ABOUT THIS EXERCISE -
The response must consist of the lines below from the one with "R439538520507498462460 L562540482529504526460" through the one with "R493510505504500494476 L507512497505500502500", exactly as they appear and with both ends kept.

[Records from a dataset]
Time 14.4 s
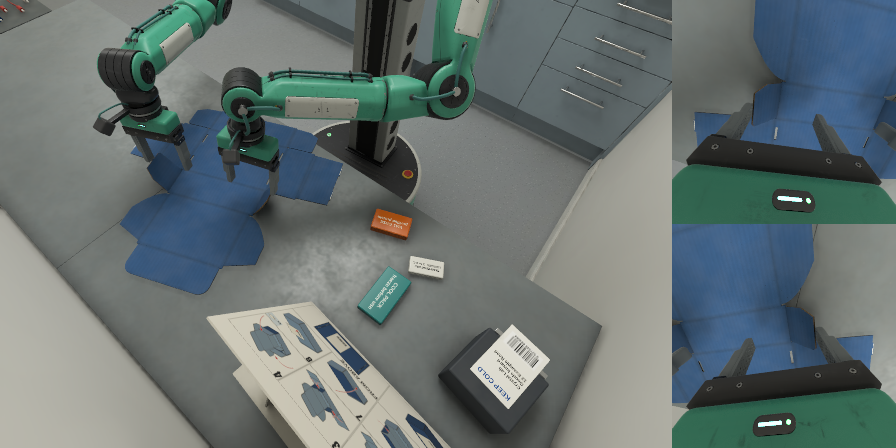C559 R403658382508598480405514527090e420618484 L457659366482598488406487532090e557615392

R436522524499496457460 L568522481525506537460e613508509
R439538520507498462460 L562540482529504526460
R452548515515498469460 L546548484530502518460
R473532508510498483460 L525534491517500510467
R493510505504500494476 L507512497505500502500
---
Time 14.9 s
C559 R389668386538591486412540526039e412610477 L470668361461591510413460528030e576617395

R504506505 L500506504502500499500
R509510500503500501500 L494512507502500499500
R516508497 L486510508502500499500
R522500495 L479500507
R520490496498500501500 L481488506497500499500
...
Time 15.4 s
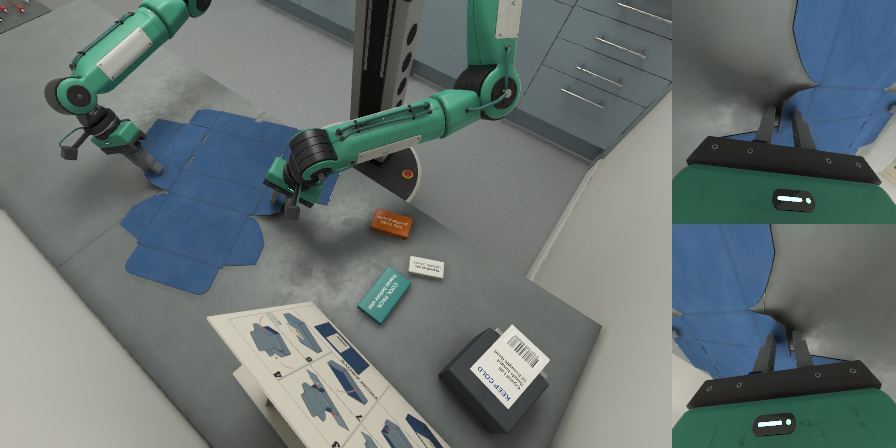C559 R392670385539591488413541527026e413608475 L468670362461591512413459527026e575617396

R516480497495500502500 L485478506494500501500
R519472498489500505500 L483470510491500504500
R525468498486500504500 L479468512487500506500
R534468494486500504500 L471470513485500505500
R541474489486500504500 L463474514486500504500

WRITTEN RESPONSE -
R439538520507498462460 L562540482529504526460
R452548515515498469460 L546548484530502518460
R473532508510498483460 L525534491517500510467
R493510505504500494476 L507512497505500502500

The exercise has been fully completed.